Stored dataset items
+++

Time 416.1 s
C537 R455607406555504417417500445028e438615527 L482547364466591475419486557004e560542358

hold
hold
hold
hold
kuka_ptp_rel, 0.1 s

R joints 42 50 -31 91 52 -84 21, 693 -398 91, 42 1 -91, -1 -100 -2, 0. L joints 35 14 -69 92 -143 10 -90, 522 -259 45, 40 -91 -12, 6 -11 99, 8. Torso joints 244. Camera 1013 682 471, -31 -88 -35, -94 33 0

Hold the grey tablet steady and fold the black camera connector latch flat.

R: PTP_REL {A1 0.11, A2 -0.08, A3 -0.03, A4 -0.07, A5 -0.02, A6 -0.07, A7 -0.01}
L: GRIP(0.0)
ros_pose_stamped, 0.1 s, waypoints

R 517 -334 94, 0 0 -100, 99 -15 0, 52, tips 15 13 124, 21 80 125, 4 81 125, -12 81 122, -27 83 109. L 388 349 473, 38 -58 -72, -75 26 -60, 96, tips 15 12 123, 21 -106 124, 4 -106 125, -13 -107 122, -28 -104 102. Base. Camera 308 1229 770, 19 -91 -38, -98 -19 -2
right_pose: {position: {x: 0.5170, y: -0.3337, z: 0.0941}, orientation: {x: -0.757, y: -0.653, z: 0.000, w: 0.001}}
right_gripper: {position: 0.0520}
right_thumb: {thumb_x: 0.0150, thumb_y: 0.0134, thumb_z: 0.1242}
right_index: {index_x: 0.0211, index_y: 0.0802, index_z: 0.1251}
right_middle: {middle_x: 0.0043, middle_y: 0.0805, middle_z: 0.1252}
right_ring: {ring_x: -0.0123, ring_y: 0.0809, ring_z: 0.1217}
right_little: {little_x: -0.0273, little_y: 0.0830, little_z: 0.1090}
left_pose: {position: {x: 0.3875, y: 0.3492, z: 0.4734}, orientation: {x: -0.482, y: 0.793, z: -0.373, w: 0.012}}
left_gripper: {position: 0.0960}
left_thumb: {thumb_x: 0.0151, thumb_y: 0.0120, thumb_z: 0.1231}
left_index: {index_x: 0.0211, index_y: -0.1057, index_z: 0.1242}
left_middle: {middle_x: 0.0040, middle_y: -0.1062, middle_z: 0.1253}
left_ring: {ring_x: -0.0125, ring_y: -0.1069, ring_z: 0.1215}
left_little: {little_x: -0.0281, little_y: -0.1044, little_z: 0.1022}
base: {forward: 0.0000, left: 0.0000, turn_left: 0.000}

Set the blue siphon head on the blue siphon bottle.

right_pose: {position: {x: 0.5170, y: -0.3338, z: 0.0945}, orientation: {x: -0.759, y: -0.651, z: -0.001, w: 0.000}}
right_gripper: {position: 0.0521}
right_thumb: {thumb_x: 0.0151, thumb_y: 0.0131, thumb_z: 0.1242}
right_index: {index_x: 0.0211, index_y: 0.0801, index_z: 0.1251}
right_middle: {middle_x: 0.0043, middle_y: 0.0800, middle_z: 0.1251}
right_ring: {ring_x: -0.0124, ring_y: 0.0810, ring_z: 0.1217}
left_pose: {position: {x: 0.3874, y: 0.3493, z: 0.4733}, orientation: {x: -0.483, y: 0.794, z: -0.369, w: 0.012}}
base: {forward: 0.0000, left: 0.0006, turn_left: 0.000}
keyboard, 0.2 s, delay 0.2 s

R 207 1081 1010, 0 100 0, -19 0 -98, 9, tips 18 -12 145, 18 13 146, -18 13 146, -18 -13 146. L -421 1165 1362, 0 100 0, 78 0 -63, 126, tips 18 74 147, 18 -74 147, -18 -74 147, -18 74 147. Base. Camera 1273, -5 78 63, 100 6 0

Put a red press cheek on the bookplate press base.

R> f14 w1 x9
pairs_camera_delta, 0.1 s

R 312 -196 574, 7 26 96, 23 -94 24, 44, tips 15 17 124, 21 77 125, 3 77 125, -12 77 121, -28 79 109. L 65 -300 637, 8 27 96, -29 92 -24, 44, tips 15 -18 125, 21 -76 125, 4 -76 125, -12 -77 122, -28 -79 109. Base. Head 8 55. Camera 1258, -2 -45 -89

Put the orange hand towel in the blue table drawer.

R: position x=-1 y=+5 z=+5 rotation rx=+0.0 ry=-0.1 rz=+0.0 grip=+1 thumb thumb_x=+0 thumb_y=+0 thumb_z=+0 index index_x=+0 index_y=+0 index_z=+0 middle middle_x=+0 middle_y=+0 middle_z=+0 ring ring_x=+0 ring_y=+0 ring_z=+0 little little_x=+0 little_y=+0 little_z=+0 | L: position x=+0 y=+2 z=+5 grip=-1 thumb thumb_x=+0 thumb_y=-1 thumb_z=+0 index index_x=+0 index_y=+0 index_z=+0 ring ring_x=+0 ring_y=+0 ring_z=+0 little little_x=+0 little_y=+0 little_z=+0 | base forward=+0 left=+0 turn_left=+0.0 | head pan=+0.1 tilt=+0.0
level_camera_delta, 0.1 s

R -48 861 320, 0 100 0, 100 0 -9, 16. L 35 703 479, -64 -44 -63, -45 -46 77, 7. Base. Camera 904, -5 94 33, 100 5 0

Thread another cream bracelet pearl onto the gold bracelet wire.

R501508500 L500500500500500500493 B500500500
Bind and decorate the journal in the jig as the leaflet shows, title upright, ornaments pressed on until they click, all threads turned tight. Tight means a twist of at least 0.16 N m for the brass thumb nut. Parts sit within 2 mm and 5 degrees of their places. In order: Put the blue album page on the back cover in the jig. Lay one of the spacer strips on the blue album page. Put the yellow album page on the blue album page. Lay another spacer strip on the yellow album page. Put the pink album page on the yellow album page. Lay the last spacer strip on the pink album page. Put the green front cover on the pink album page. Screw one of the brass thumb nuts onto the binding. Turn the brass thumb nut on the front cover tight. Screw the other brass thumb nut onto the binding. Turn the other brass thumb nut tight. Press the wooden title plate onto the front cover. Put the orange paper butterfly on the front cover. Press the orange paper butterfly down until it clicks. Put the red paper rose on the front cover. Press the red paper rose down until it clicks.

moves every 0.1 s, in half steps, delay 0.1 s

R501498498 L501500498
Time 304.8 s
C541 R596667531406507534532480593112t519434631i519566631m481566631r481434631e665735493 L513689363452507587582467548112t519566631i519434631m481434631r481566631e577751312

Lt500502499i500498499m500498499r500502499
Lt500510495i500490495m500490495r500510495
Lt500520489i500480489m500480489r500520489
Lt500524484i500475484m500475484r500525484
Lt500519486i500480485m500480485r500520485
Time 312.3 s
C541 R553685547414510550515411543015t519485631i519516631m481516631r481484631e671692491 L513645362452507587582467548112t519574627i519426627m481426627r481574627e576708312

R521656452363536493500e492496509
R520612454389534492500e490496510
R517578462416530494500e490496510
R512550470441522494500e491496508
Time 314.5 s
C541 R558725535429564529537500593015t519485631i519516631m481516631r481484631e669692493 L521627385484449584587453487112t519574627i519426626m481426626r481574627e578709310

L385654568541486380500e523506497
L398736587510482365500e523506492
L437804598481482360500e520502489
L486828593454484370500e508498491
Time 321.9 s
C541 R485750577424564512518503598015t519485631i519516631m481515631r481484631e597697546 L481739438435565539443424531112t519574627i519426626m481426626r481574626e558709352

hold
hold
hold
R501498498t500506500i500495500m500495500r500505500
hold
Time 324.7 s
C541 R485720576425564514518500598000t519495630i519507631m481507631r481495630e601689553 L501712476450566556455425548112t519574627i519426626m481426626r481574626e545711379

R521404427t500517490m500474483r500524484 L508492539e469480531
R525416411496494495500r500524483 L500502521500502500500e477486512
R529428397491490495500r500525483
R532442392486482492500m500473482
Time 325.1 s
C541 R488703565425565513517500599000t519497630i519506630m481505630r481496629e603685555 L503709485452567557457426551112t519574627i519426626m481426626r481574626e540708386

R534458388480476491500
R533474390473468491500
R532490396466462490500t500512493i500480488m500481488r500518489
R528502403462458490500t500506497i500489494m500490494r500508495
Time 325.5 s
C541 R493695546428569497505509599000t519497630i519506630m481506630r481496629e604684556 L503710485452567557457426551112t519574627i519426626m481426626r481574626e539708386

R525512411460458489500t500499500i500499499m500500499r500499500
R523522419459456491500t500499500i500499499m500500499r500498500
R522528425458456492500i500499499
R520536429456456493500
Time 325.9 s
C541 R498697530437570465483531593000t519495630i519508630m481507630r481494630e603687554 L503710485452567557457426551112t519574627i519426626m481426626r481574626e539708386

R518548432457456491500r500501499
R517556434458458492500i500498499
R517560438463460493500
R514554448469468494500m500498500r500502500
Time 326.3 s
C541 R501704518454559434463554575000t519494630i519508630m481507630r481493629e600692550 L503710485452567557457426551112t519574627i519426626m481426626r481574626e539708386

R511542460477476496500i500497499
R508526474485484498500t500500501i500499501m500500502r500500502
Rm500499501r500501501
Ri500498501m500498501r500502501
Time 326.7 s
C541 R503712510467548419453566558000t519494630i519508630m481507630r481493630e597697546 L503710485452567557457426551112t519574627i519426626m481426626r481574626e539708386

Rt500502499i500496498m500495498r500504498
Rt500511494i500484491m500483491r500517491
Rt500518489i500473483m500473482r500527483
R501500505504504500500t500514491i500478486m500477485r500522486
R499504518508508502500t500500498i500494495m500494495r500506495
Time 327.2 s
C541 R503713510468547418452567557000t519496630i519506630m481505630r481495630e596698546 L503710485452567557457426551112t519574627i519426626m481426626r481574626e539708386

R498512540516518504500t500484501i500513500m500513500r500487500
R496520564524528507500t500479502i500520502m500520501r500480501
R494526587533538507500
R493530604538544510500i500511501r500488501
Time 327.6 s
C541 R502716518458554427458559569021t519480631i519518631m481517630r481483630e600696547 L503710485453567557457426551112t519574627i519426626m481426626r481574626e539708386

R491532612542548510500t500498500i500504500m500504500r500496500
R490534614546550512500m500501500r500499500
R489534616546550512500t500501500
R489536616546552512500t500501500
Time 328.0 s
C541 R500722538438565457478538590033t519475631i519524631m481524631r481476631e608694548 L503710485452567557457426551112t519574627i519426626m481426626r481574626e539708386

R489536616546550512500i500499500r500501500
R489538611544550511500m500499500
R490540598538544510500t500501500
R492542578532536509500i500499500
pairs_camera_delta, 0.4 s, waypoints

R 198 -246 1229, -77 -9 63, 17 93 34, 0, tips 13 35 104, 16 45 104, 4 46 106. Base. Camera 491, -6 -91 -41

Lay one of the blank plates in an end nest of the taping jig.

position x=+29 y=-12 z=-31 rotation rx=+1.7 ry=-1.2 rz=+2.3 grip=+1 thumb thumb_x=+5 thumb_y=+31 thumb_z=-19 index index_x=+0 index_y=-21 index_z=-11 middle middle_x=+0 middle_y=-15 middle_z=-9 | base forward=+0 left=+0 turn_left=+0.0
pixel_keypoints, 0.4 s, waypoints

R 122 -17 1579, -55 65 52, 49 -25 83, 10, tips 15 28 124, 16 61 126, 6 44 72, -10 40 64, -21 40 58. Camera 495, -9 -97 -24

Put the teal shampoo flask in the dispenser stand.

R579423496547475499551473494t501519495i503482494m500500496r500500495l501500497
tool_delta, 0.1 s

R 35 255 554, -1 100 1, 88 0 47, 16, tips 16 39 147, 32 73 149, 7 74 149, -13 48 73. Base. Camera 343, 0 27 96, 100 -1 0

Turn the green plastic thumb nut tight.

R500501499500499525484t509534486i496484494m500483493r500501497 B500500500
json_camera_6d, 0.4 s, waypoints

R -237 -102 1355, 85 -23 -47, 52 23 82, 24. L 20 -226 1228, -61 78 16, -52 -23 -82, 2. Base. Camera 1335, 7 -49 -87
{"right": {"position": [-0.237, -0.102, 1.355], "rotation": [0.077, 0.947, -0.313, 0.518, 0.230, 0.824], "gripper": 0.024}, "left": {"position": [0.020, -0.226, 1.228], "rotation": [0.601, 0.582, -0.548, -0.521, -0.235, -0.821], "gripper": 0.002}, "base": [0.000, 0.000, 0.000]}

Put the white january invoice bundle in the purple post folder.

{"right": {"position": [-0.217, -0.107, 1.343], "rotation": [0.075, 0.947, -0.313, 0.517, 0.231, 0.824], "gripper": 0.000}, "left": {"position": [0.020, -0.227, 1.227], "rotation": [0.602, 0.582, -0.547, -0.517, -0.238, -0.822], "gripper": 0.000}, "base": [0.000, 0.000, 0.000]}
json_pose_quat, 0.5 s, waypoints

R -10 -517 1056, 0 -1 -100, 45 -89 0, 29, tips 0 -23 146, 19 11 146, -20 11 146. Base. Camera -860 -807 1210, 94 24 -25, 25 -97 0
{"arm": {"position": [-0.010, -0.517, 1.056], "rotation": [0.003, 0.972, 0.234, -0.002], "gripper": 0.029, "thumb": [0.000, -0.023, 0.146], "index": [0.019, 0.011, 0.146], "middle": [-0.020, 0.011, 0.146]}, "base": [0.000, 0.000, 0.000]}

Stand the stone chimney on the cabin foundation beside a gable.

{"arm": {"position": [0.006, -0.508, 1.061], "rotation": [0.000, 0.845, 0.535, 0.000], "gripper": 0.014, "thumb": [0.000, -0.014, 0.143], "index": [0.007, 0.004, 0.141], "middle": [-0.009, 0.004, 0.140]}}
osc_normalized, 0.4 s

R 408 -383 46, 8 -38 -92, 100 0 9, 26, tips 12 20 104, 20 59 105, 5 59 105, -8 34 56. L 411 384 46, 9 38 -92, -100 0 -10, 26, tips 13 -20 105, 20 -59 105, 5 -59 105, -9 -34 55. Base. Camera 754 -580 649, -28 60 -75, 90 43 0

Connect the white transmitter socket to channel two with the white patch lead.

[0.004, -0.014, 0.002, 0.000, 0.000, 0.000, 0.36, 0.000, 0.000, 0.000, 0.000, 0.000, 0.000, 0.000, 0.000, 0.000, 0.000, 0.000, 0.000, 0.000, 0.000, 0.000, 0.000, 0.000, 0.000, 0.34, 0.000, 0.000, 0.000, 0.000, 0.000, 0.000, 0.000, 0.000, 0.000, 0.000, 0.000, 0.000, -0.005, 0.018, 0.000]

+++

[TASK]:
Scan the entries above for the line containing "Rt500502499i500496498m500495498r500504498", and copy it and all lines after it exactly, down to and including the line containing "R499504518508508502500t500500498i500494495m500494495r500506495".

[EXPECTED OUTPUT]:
Rt500502499i500496498m500495498r500504498
Rt500511494i500484491m500483491r500517491
Rt500518489i500473483m500473482r500527483
R501500505504504500500t500514491i500478486m500477485r500522486
R499504518508508502500t500500498i500494495m500494495r500506495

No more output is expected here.